Another thing to try in case a security feature is locking VLAN Routing on VLAN1 (this was developed over time as a way of stopping hackers traversing the native VLAN and bypassing access controls), is to plug into a VLAN10 port.

(1) With your laptop still in the VLAN1 address range, log on to the management of the 2848.

(2) Navigate to: >VLAN Interface Settings

(3) Select Port G3 from the drop-down list and choose a PVID of 10.

(4) Set your laptop to an IP in the VLAN10 address range and VLAN10 Gateway Address on the 6248.

(5) Plug the laptop into Port 3 on the 2848 - can you ping the VLAN10 gateway on the 6248?

If this is the case - a firmware version must indicate that Dell have locked VLAN1 from passing across the Trunk.

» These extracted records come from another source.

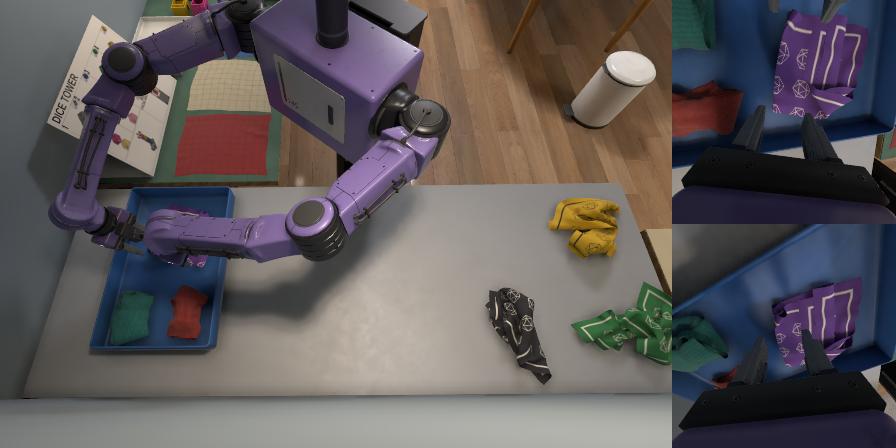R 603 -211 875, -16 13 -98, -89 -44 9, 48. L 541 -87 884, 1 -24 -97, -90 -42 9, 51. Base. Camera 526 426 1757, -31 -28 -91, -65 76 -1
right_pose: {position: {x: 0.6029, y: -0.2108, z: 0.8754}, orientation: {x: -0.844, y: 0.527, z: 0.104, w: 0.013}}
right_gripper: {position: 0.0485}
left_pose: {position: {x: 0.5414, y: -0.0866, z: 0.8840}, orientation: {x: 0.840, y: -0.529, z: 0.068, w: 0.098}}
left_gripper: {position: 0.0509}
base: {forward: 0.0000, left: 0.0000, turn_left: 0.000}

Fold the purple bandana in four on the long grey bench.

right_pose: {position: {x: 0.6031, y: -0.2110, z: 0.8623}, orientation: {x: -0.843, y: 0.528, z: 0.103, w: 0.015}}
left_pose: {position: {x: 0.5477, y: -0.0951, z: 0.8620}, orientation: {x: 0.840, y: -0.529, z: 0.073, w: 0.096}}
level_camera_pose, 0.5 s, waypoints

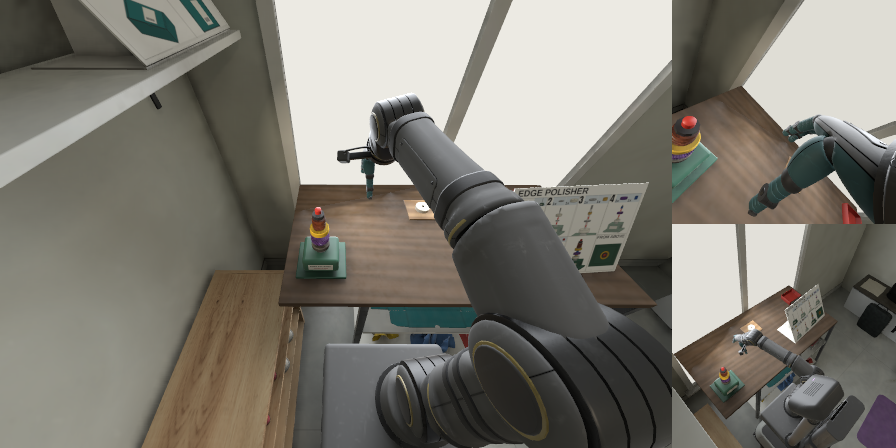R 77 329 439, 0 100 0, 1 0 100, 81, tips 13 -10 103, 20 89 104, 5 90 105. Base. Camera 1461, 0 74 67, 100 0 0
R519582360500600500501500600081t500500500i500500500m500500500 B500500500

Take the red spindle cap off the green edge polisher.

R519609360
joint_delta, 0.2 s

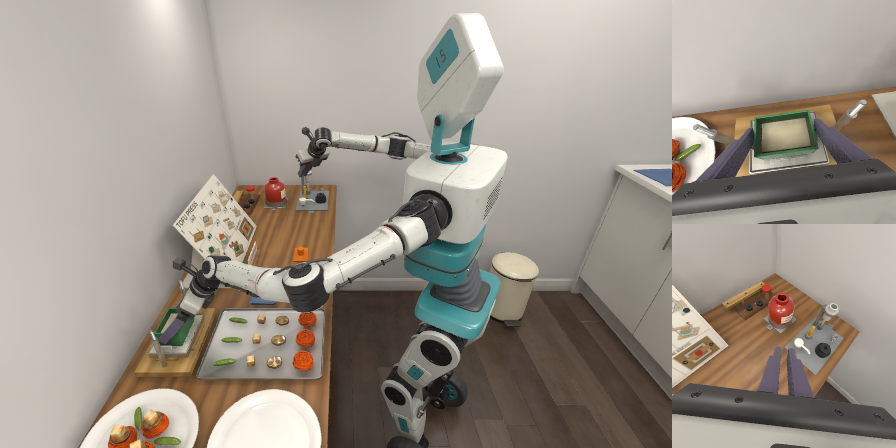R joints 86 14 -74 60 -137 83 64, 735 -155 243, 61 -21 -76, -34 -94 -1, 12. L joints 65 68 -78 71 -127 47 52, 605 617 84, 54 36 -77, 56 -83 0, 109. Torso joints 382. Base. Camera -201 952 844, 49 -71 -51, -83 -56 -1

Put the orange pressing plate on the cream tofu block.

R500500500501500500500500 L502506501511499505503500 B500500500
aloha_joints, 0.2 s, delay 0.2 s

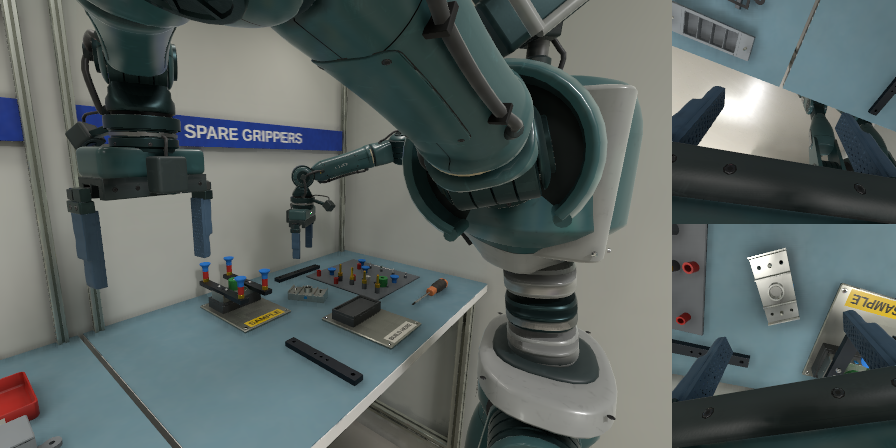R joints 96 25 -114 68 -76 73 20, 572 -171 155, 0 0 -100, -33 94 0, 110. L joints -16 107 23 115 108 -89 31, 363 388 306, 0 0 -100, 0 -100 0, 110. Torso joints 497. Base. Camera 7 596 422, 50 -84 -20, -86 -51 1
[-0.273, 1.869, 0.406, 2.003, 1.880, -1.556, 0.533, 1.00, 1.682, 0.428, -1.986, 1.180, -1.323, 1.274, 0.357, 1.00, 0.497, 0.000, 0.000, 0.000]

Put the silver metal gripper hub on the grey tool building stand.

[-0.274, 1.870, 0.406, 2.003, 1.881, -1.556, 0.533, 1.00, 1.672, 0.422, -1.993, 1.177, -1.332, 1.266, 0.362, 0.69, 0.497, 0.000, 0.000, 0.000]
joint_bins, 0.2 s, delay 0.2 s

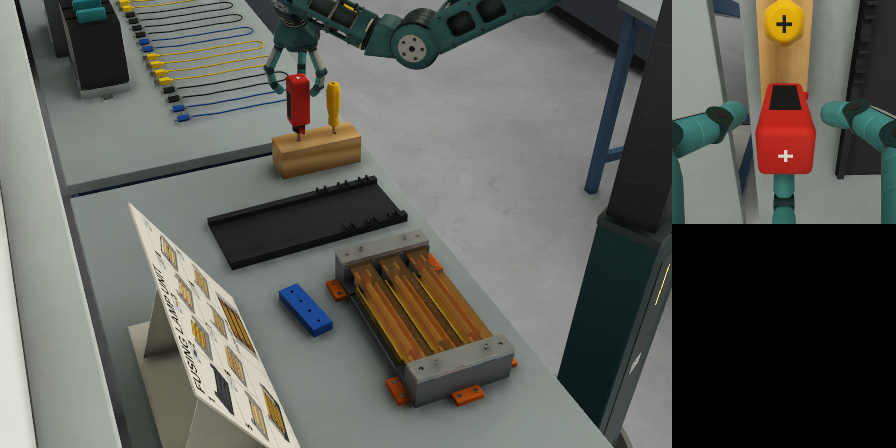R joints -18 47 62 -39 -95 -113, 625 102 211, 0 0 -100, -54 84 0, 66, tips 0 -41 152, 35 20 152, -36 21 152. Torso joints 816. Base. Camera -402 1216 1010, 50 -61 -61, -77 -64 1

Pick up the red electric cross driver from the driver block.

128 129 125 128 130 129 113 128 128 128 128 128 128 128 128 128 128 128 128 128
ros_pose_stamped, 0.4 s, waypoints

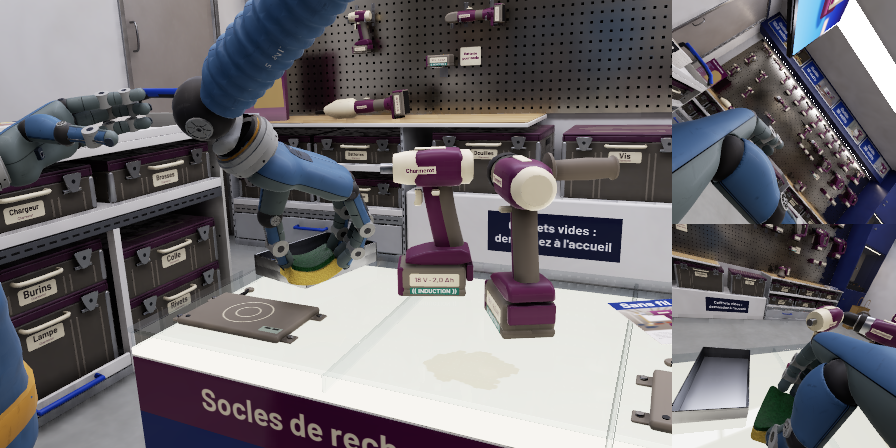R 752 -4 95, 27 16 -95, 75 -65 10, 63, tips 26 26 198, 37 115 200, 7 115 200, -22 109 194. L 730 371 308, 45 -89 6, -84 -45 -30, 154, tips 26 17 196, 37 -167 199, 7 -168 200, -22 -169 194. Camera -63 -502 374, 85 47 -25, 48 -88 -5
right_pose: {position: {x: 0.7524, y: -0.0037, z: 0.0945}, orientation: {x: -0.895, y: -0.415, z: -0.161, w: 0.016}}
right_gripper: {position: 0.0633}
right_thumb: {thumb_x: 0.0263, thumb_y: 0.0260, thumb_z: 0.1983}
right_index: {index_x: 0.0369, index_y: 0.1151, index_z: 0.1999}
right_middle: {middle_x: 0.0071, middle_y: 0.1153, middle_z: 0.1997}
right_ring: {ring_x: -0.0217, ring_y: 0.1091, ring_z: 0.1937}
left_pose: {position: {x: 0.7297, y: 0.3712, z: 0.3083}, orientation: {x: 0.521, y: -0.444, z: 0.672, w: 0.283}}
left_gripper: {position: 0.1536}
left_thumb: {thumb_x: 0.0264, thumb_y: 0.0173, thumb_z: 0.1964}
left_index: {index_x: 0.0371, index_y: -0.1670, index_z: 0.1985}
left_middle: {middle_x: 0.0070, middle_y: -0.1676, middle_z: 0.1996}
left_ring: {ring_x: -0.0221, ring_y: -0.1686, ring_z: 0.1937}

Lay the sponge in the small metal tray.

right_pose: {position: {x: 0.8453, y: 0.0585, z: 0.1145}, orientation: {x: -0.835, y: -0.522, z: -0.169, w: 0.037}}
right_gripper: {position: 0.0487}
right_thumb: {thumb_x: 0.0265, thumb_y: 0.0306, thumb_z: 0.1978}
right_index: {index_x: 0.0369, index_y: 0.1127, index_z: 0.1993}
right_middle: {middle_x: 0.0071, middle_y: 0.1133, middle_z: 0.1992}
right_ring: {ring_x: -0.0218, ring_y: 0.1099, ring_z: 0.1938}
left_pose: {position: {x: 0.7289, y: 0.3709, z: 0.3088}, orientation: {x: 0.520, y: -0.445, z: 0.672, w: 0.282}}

As highlighted, they did this to add security.

The only way to bypass this security feature, is to change the port configuration of the Trunk Ports (Port 2 on both switches as you state) to General Mode, in which VLAN1 is allowed to cross this path to the next switch.

Its Friday 13th - suffice to say I am not pushing my luck and haven't booked any flying lessons this weekend! Going to be one heck of a September though - 6 lessons in 3 days!

All the best.

Chris

UK Crazy Networking Individual!

Hi Chris,

Thanks once again.

I plug my laptop into a VLAN on port 1 on the 6248 and I cannot ping the default gateways of VLAN 10 or VLAN 20. 192.168.10.1 192.168.20.1.

I can however get to the management port on the switch and ping it. 192.168.1.1

I have changed the port PVID to 10 on the 2848 which was port 2 as the T.

Cannot ping back up the switch.

When I check the config of the 6248 switch it appears that the ports are set as access mode and routing does look as thought it is enabled on the VLANs.

Seems as well the ports cannot be set as Trunk ports in general mode either. ( I will give this a try by removing the trunk and setting the port to general if you think this will help?)

Sorry I do not want to move the settings to far off what you have suggested.

Here is what the L3 config looks like at the moment.

 I just cannot for the life of me figure this out. If the issue is the switches I am going to completely freak out.

Cool, What sort of plane are you learning to fly in? Do they use Cessnas for the lessons? That sounds like an awesome hobby to get into. 

Regards,
Randy

!Current Configuration:

!System Description "Powerconnect 6248, 3.2.0.7, VxWorks 6.5"

!System Software Version 3.2.0.7

!Cut-through mode is configured as disabled

!

configure

vlan database

vlan 10,20,30

vlan routing 10 1

vlan routing 20 2

exit

stack

member 1 2

exit

ip address 192.168.1.1 255.255.255.0

interface vlan 10

name "VLAN10"

routing

ip address 192.168.10.1 255.255.255.0

ip local-proxy-arp

exit

interface vlan 20

name "VLAN20"

routing

ip address 192.168.20.1 255.255.255.0

ip local-proxy-arp

exit

interface vlan 30

name "VLAN30"

exit

username "administrator" password 5f4dcc3b5aa765d61d8327deb882cf99 level 15 encrypted

!

interface ethernet 1/g3

switchport mode trunk

switchport trunk allowed vlan add 10,20

exit

!

interface ethernet 1/g4

switchport access vlan 10

exit

!

interface ethernet 1/g5

switchport access vlan 10

exit

!

interface ethernet 1/g6

switchport access vlan 10

exit

!

interface ethernet 1/g7

switchport access vlan 20

exit

!

interface ethernet 1/g8

switchport access vlan 20

exit

!

interface ethernet 1/g9

switchport access vlan 20

exit

exit

Randy,

Could you tell me if your initial configuration worked without RIP activated and the other VLAN routing features enabled and just with Spanning-Tree Protocol Disable in the 2848 switch?

Do you have the config files for both switches? I have a very similar scenario, I have a 6224 and 3348 switches in different floors, and using VLAN 1 along with others VLANS.

Thank you.

Adrian.

@randymarsh Randy, i have created this account in dell community only to thank your solution. I've been struggling with this problem for months. Thank you very much.